Why am I taking the motor off? Well, for us to test it in the shop, we need to look closely at it and run it for a while, and so instead of having this noisy, smelly gasoline engine going in here, we're just gonna swap it out with an electric motor Nice and clean and quiet.
This thing's stuck.
And we got it.
Ugh! The way this motor's wound, it's gonna give us 100 r.
P.
M.
For every bolt that it seeds, and so given that the gas engine ran at 3,600 r.
P.
M.
, we need to feed this 36 volts to see the same r.
P.
M.
But the thing is, if we give it that voltage all at once, it's gonna spin that blade up to full r.
P.
M.
In, like, a millisecond.
It's it's it's You just built a lawn mower that I wanna be behind a blast shield in order to start.
And, uh that's scary.
It might end up putting the blade in the wall or in me or something, 'cause something's gonna break, so I've gotta figure out a way of doing it a little more gently.
To gently deliver that power, once again, Jamie uses equipment in ways for which it was never intended.
This is working perfectly.
He's hooked up a DC-powered welding machine to a lawn mower.
I love it when things actually work the way you hope.
I mean, uh, it is somehow a little counterintuitive to run a motor off of a welder, but - Yeah.
- DC power is DC power.
That's amazing.
All right, well, we can get it up on a stand.
We need to be able to deliver the rock to the spinning blade in a way that we can actually see what's going on.
Now it's looking like something.
But Adam and I have come up with a way of doing it which involves putting the whole mower up on top of a sheet of clear acrylic, and then we can see from underneath.
Yet another in a long line of pristine surfaces soon to be destroyed and sullied in our hunt for the truth.
And we'll simply raise the mower, get the mower up to speed.
And then lower it down onto the rock.
Bang.
So how are we gonna keep this stuff from going all over the shop?
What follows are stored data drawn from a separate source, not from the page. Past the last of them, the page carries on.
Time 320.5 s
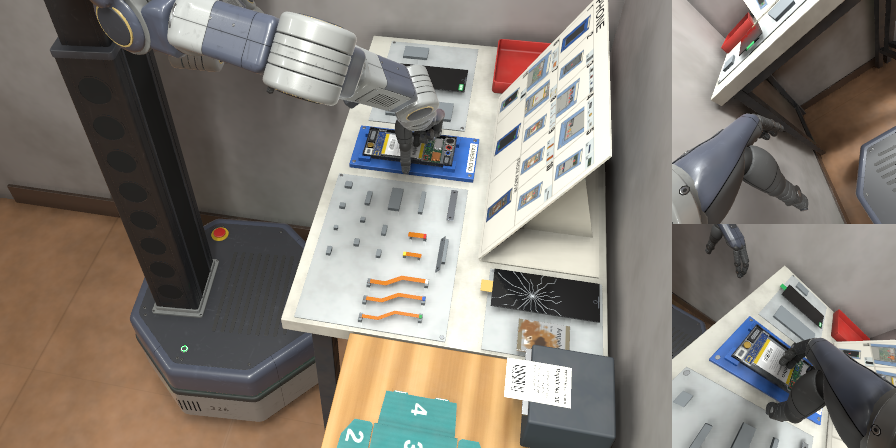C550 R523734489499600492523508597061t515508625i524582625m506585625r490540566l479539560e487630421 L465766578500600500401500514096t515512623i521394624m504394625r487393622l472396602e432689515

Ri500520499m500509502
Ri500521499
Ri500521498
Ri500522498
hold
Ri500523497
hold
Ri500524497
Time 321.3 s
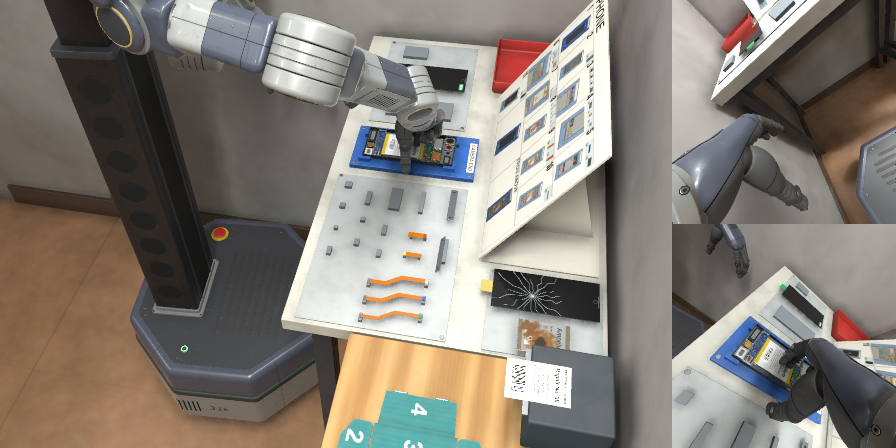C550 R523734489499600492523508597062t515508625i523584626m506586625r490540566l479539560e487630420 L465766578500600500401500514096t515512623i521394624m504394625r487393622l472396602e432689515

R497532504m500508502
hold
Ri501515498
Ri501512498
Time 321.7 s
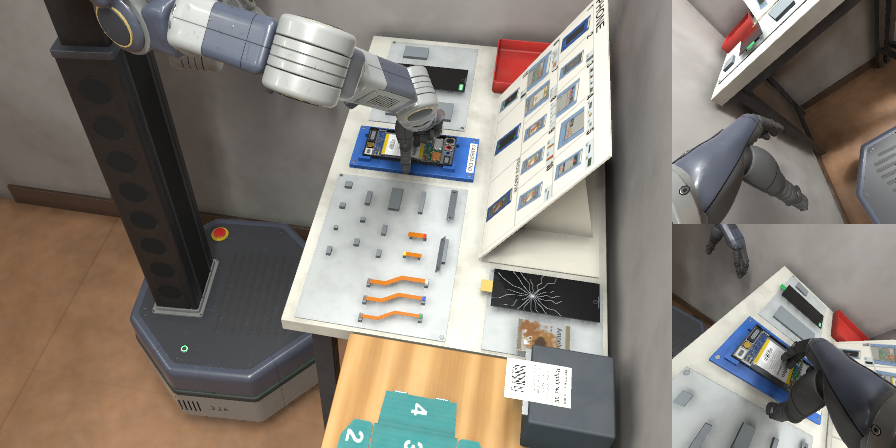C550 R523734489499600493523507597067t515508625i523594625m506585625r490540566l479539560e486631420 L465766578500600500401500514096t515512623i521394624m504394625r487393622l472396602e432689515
Well, we've cut away the whole side here, so we wanted to go there, so I thought we'd put some uprights of plywood here to protect the walls.
We already know the lawn mower can hurl a rock at a fairly good speed.
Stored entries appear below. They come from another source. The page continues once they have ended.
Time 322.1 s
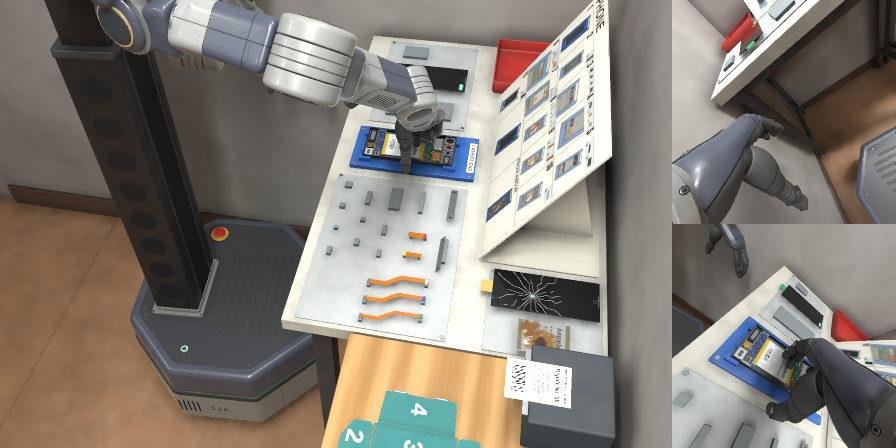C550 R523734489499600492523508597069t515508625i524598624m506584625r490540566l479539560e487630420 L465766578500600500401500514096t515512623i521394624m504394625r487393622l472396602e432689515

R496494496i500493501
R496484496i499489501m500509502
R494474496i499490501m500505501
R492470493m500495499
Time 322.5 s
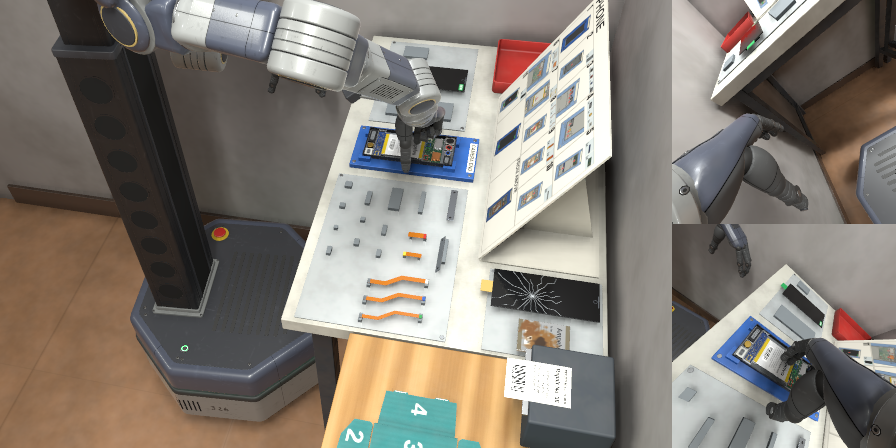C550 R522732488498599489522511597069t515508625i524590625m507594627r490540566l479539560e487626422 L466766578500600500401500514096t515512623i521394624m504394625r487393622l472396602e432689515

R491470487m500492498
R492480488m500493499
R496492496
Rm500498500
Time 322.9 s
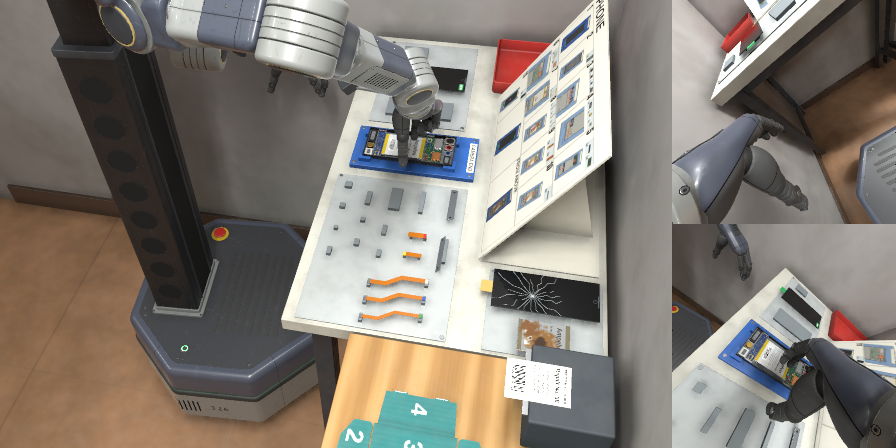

Oh! Ho ho! But we don't know what that speed is.
Cool.
All right.
That's position one.
Medium size rock.
So we're gonna power up this lawn mower to its full speed.
We're gonna feed rocks into it, watch them on our high speed camera, and measure exactly how fast they leave.
- You ready? - I'm ready.
Let's do this.
18 25 32 34 Speed! All right, here we go! Dropping a lawn mower onto a rock! 32 1! Cut it! Blink, and it's gone, because when the mower is lowered, the blade instantly slices the stone into chunks.
Oh, wow, just absolutely decimated that piece.
Question is, were any of the fragments moving at a bullet-like velocity? The fastest chunk was going 250 feet per second, and that's actually pretty significant for a chunk of rock about 1 inch long and a half-inch wide.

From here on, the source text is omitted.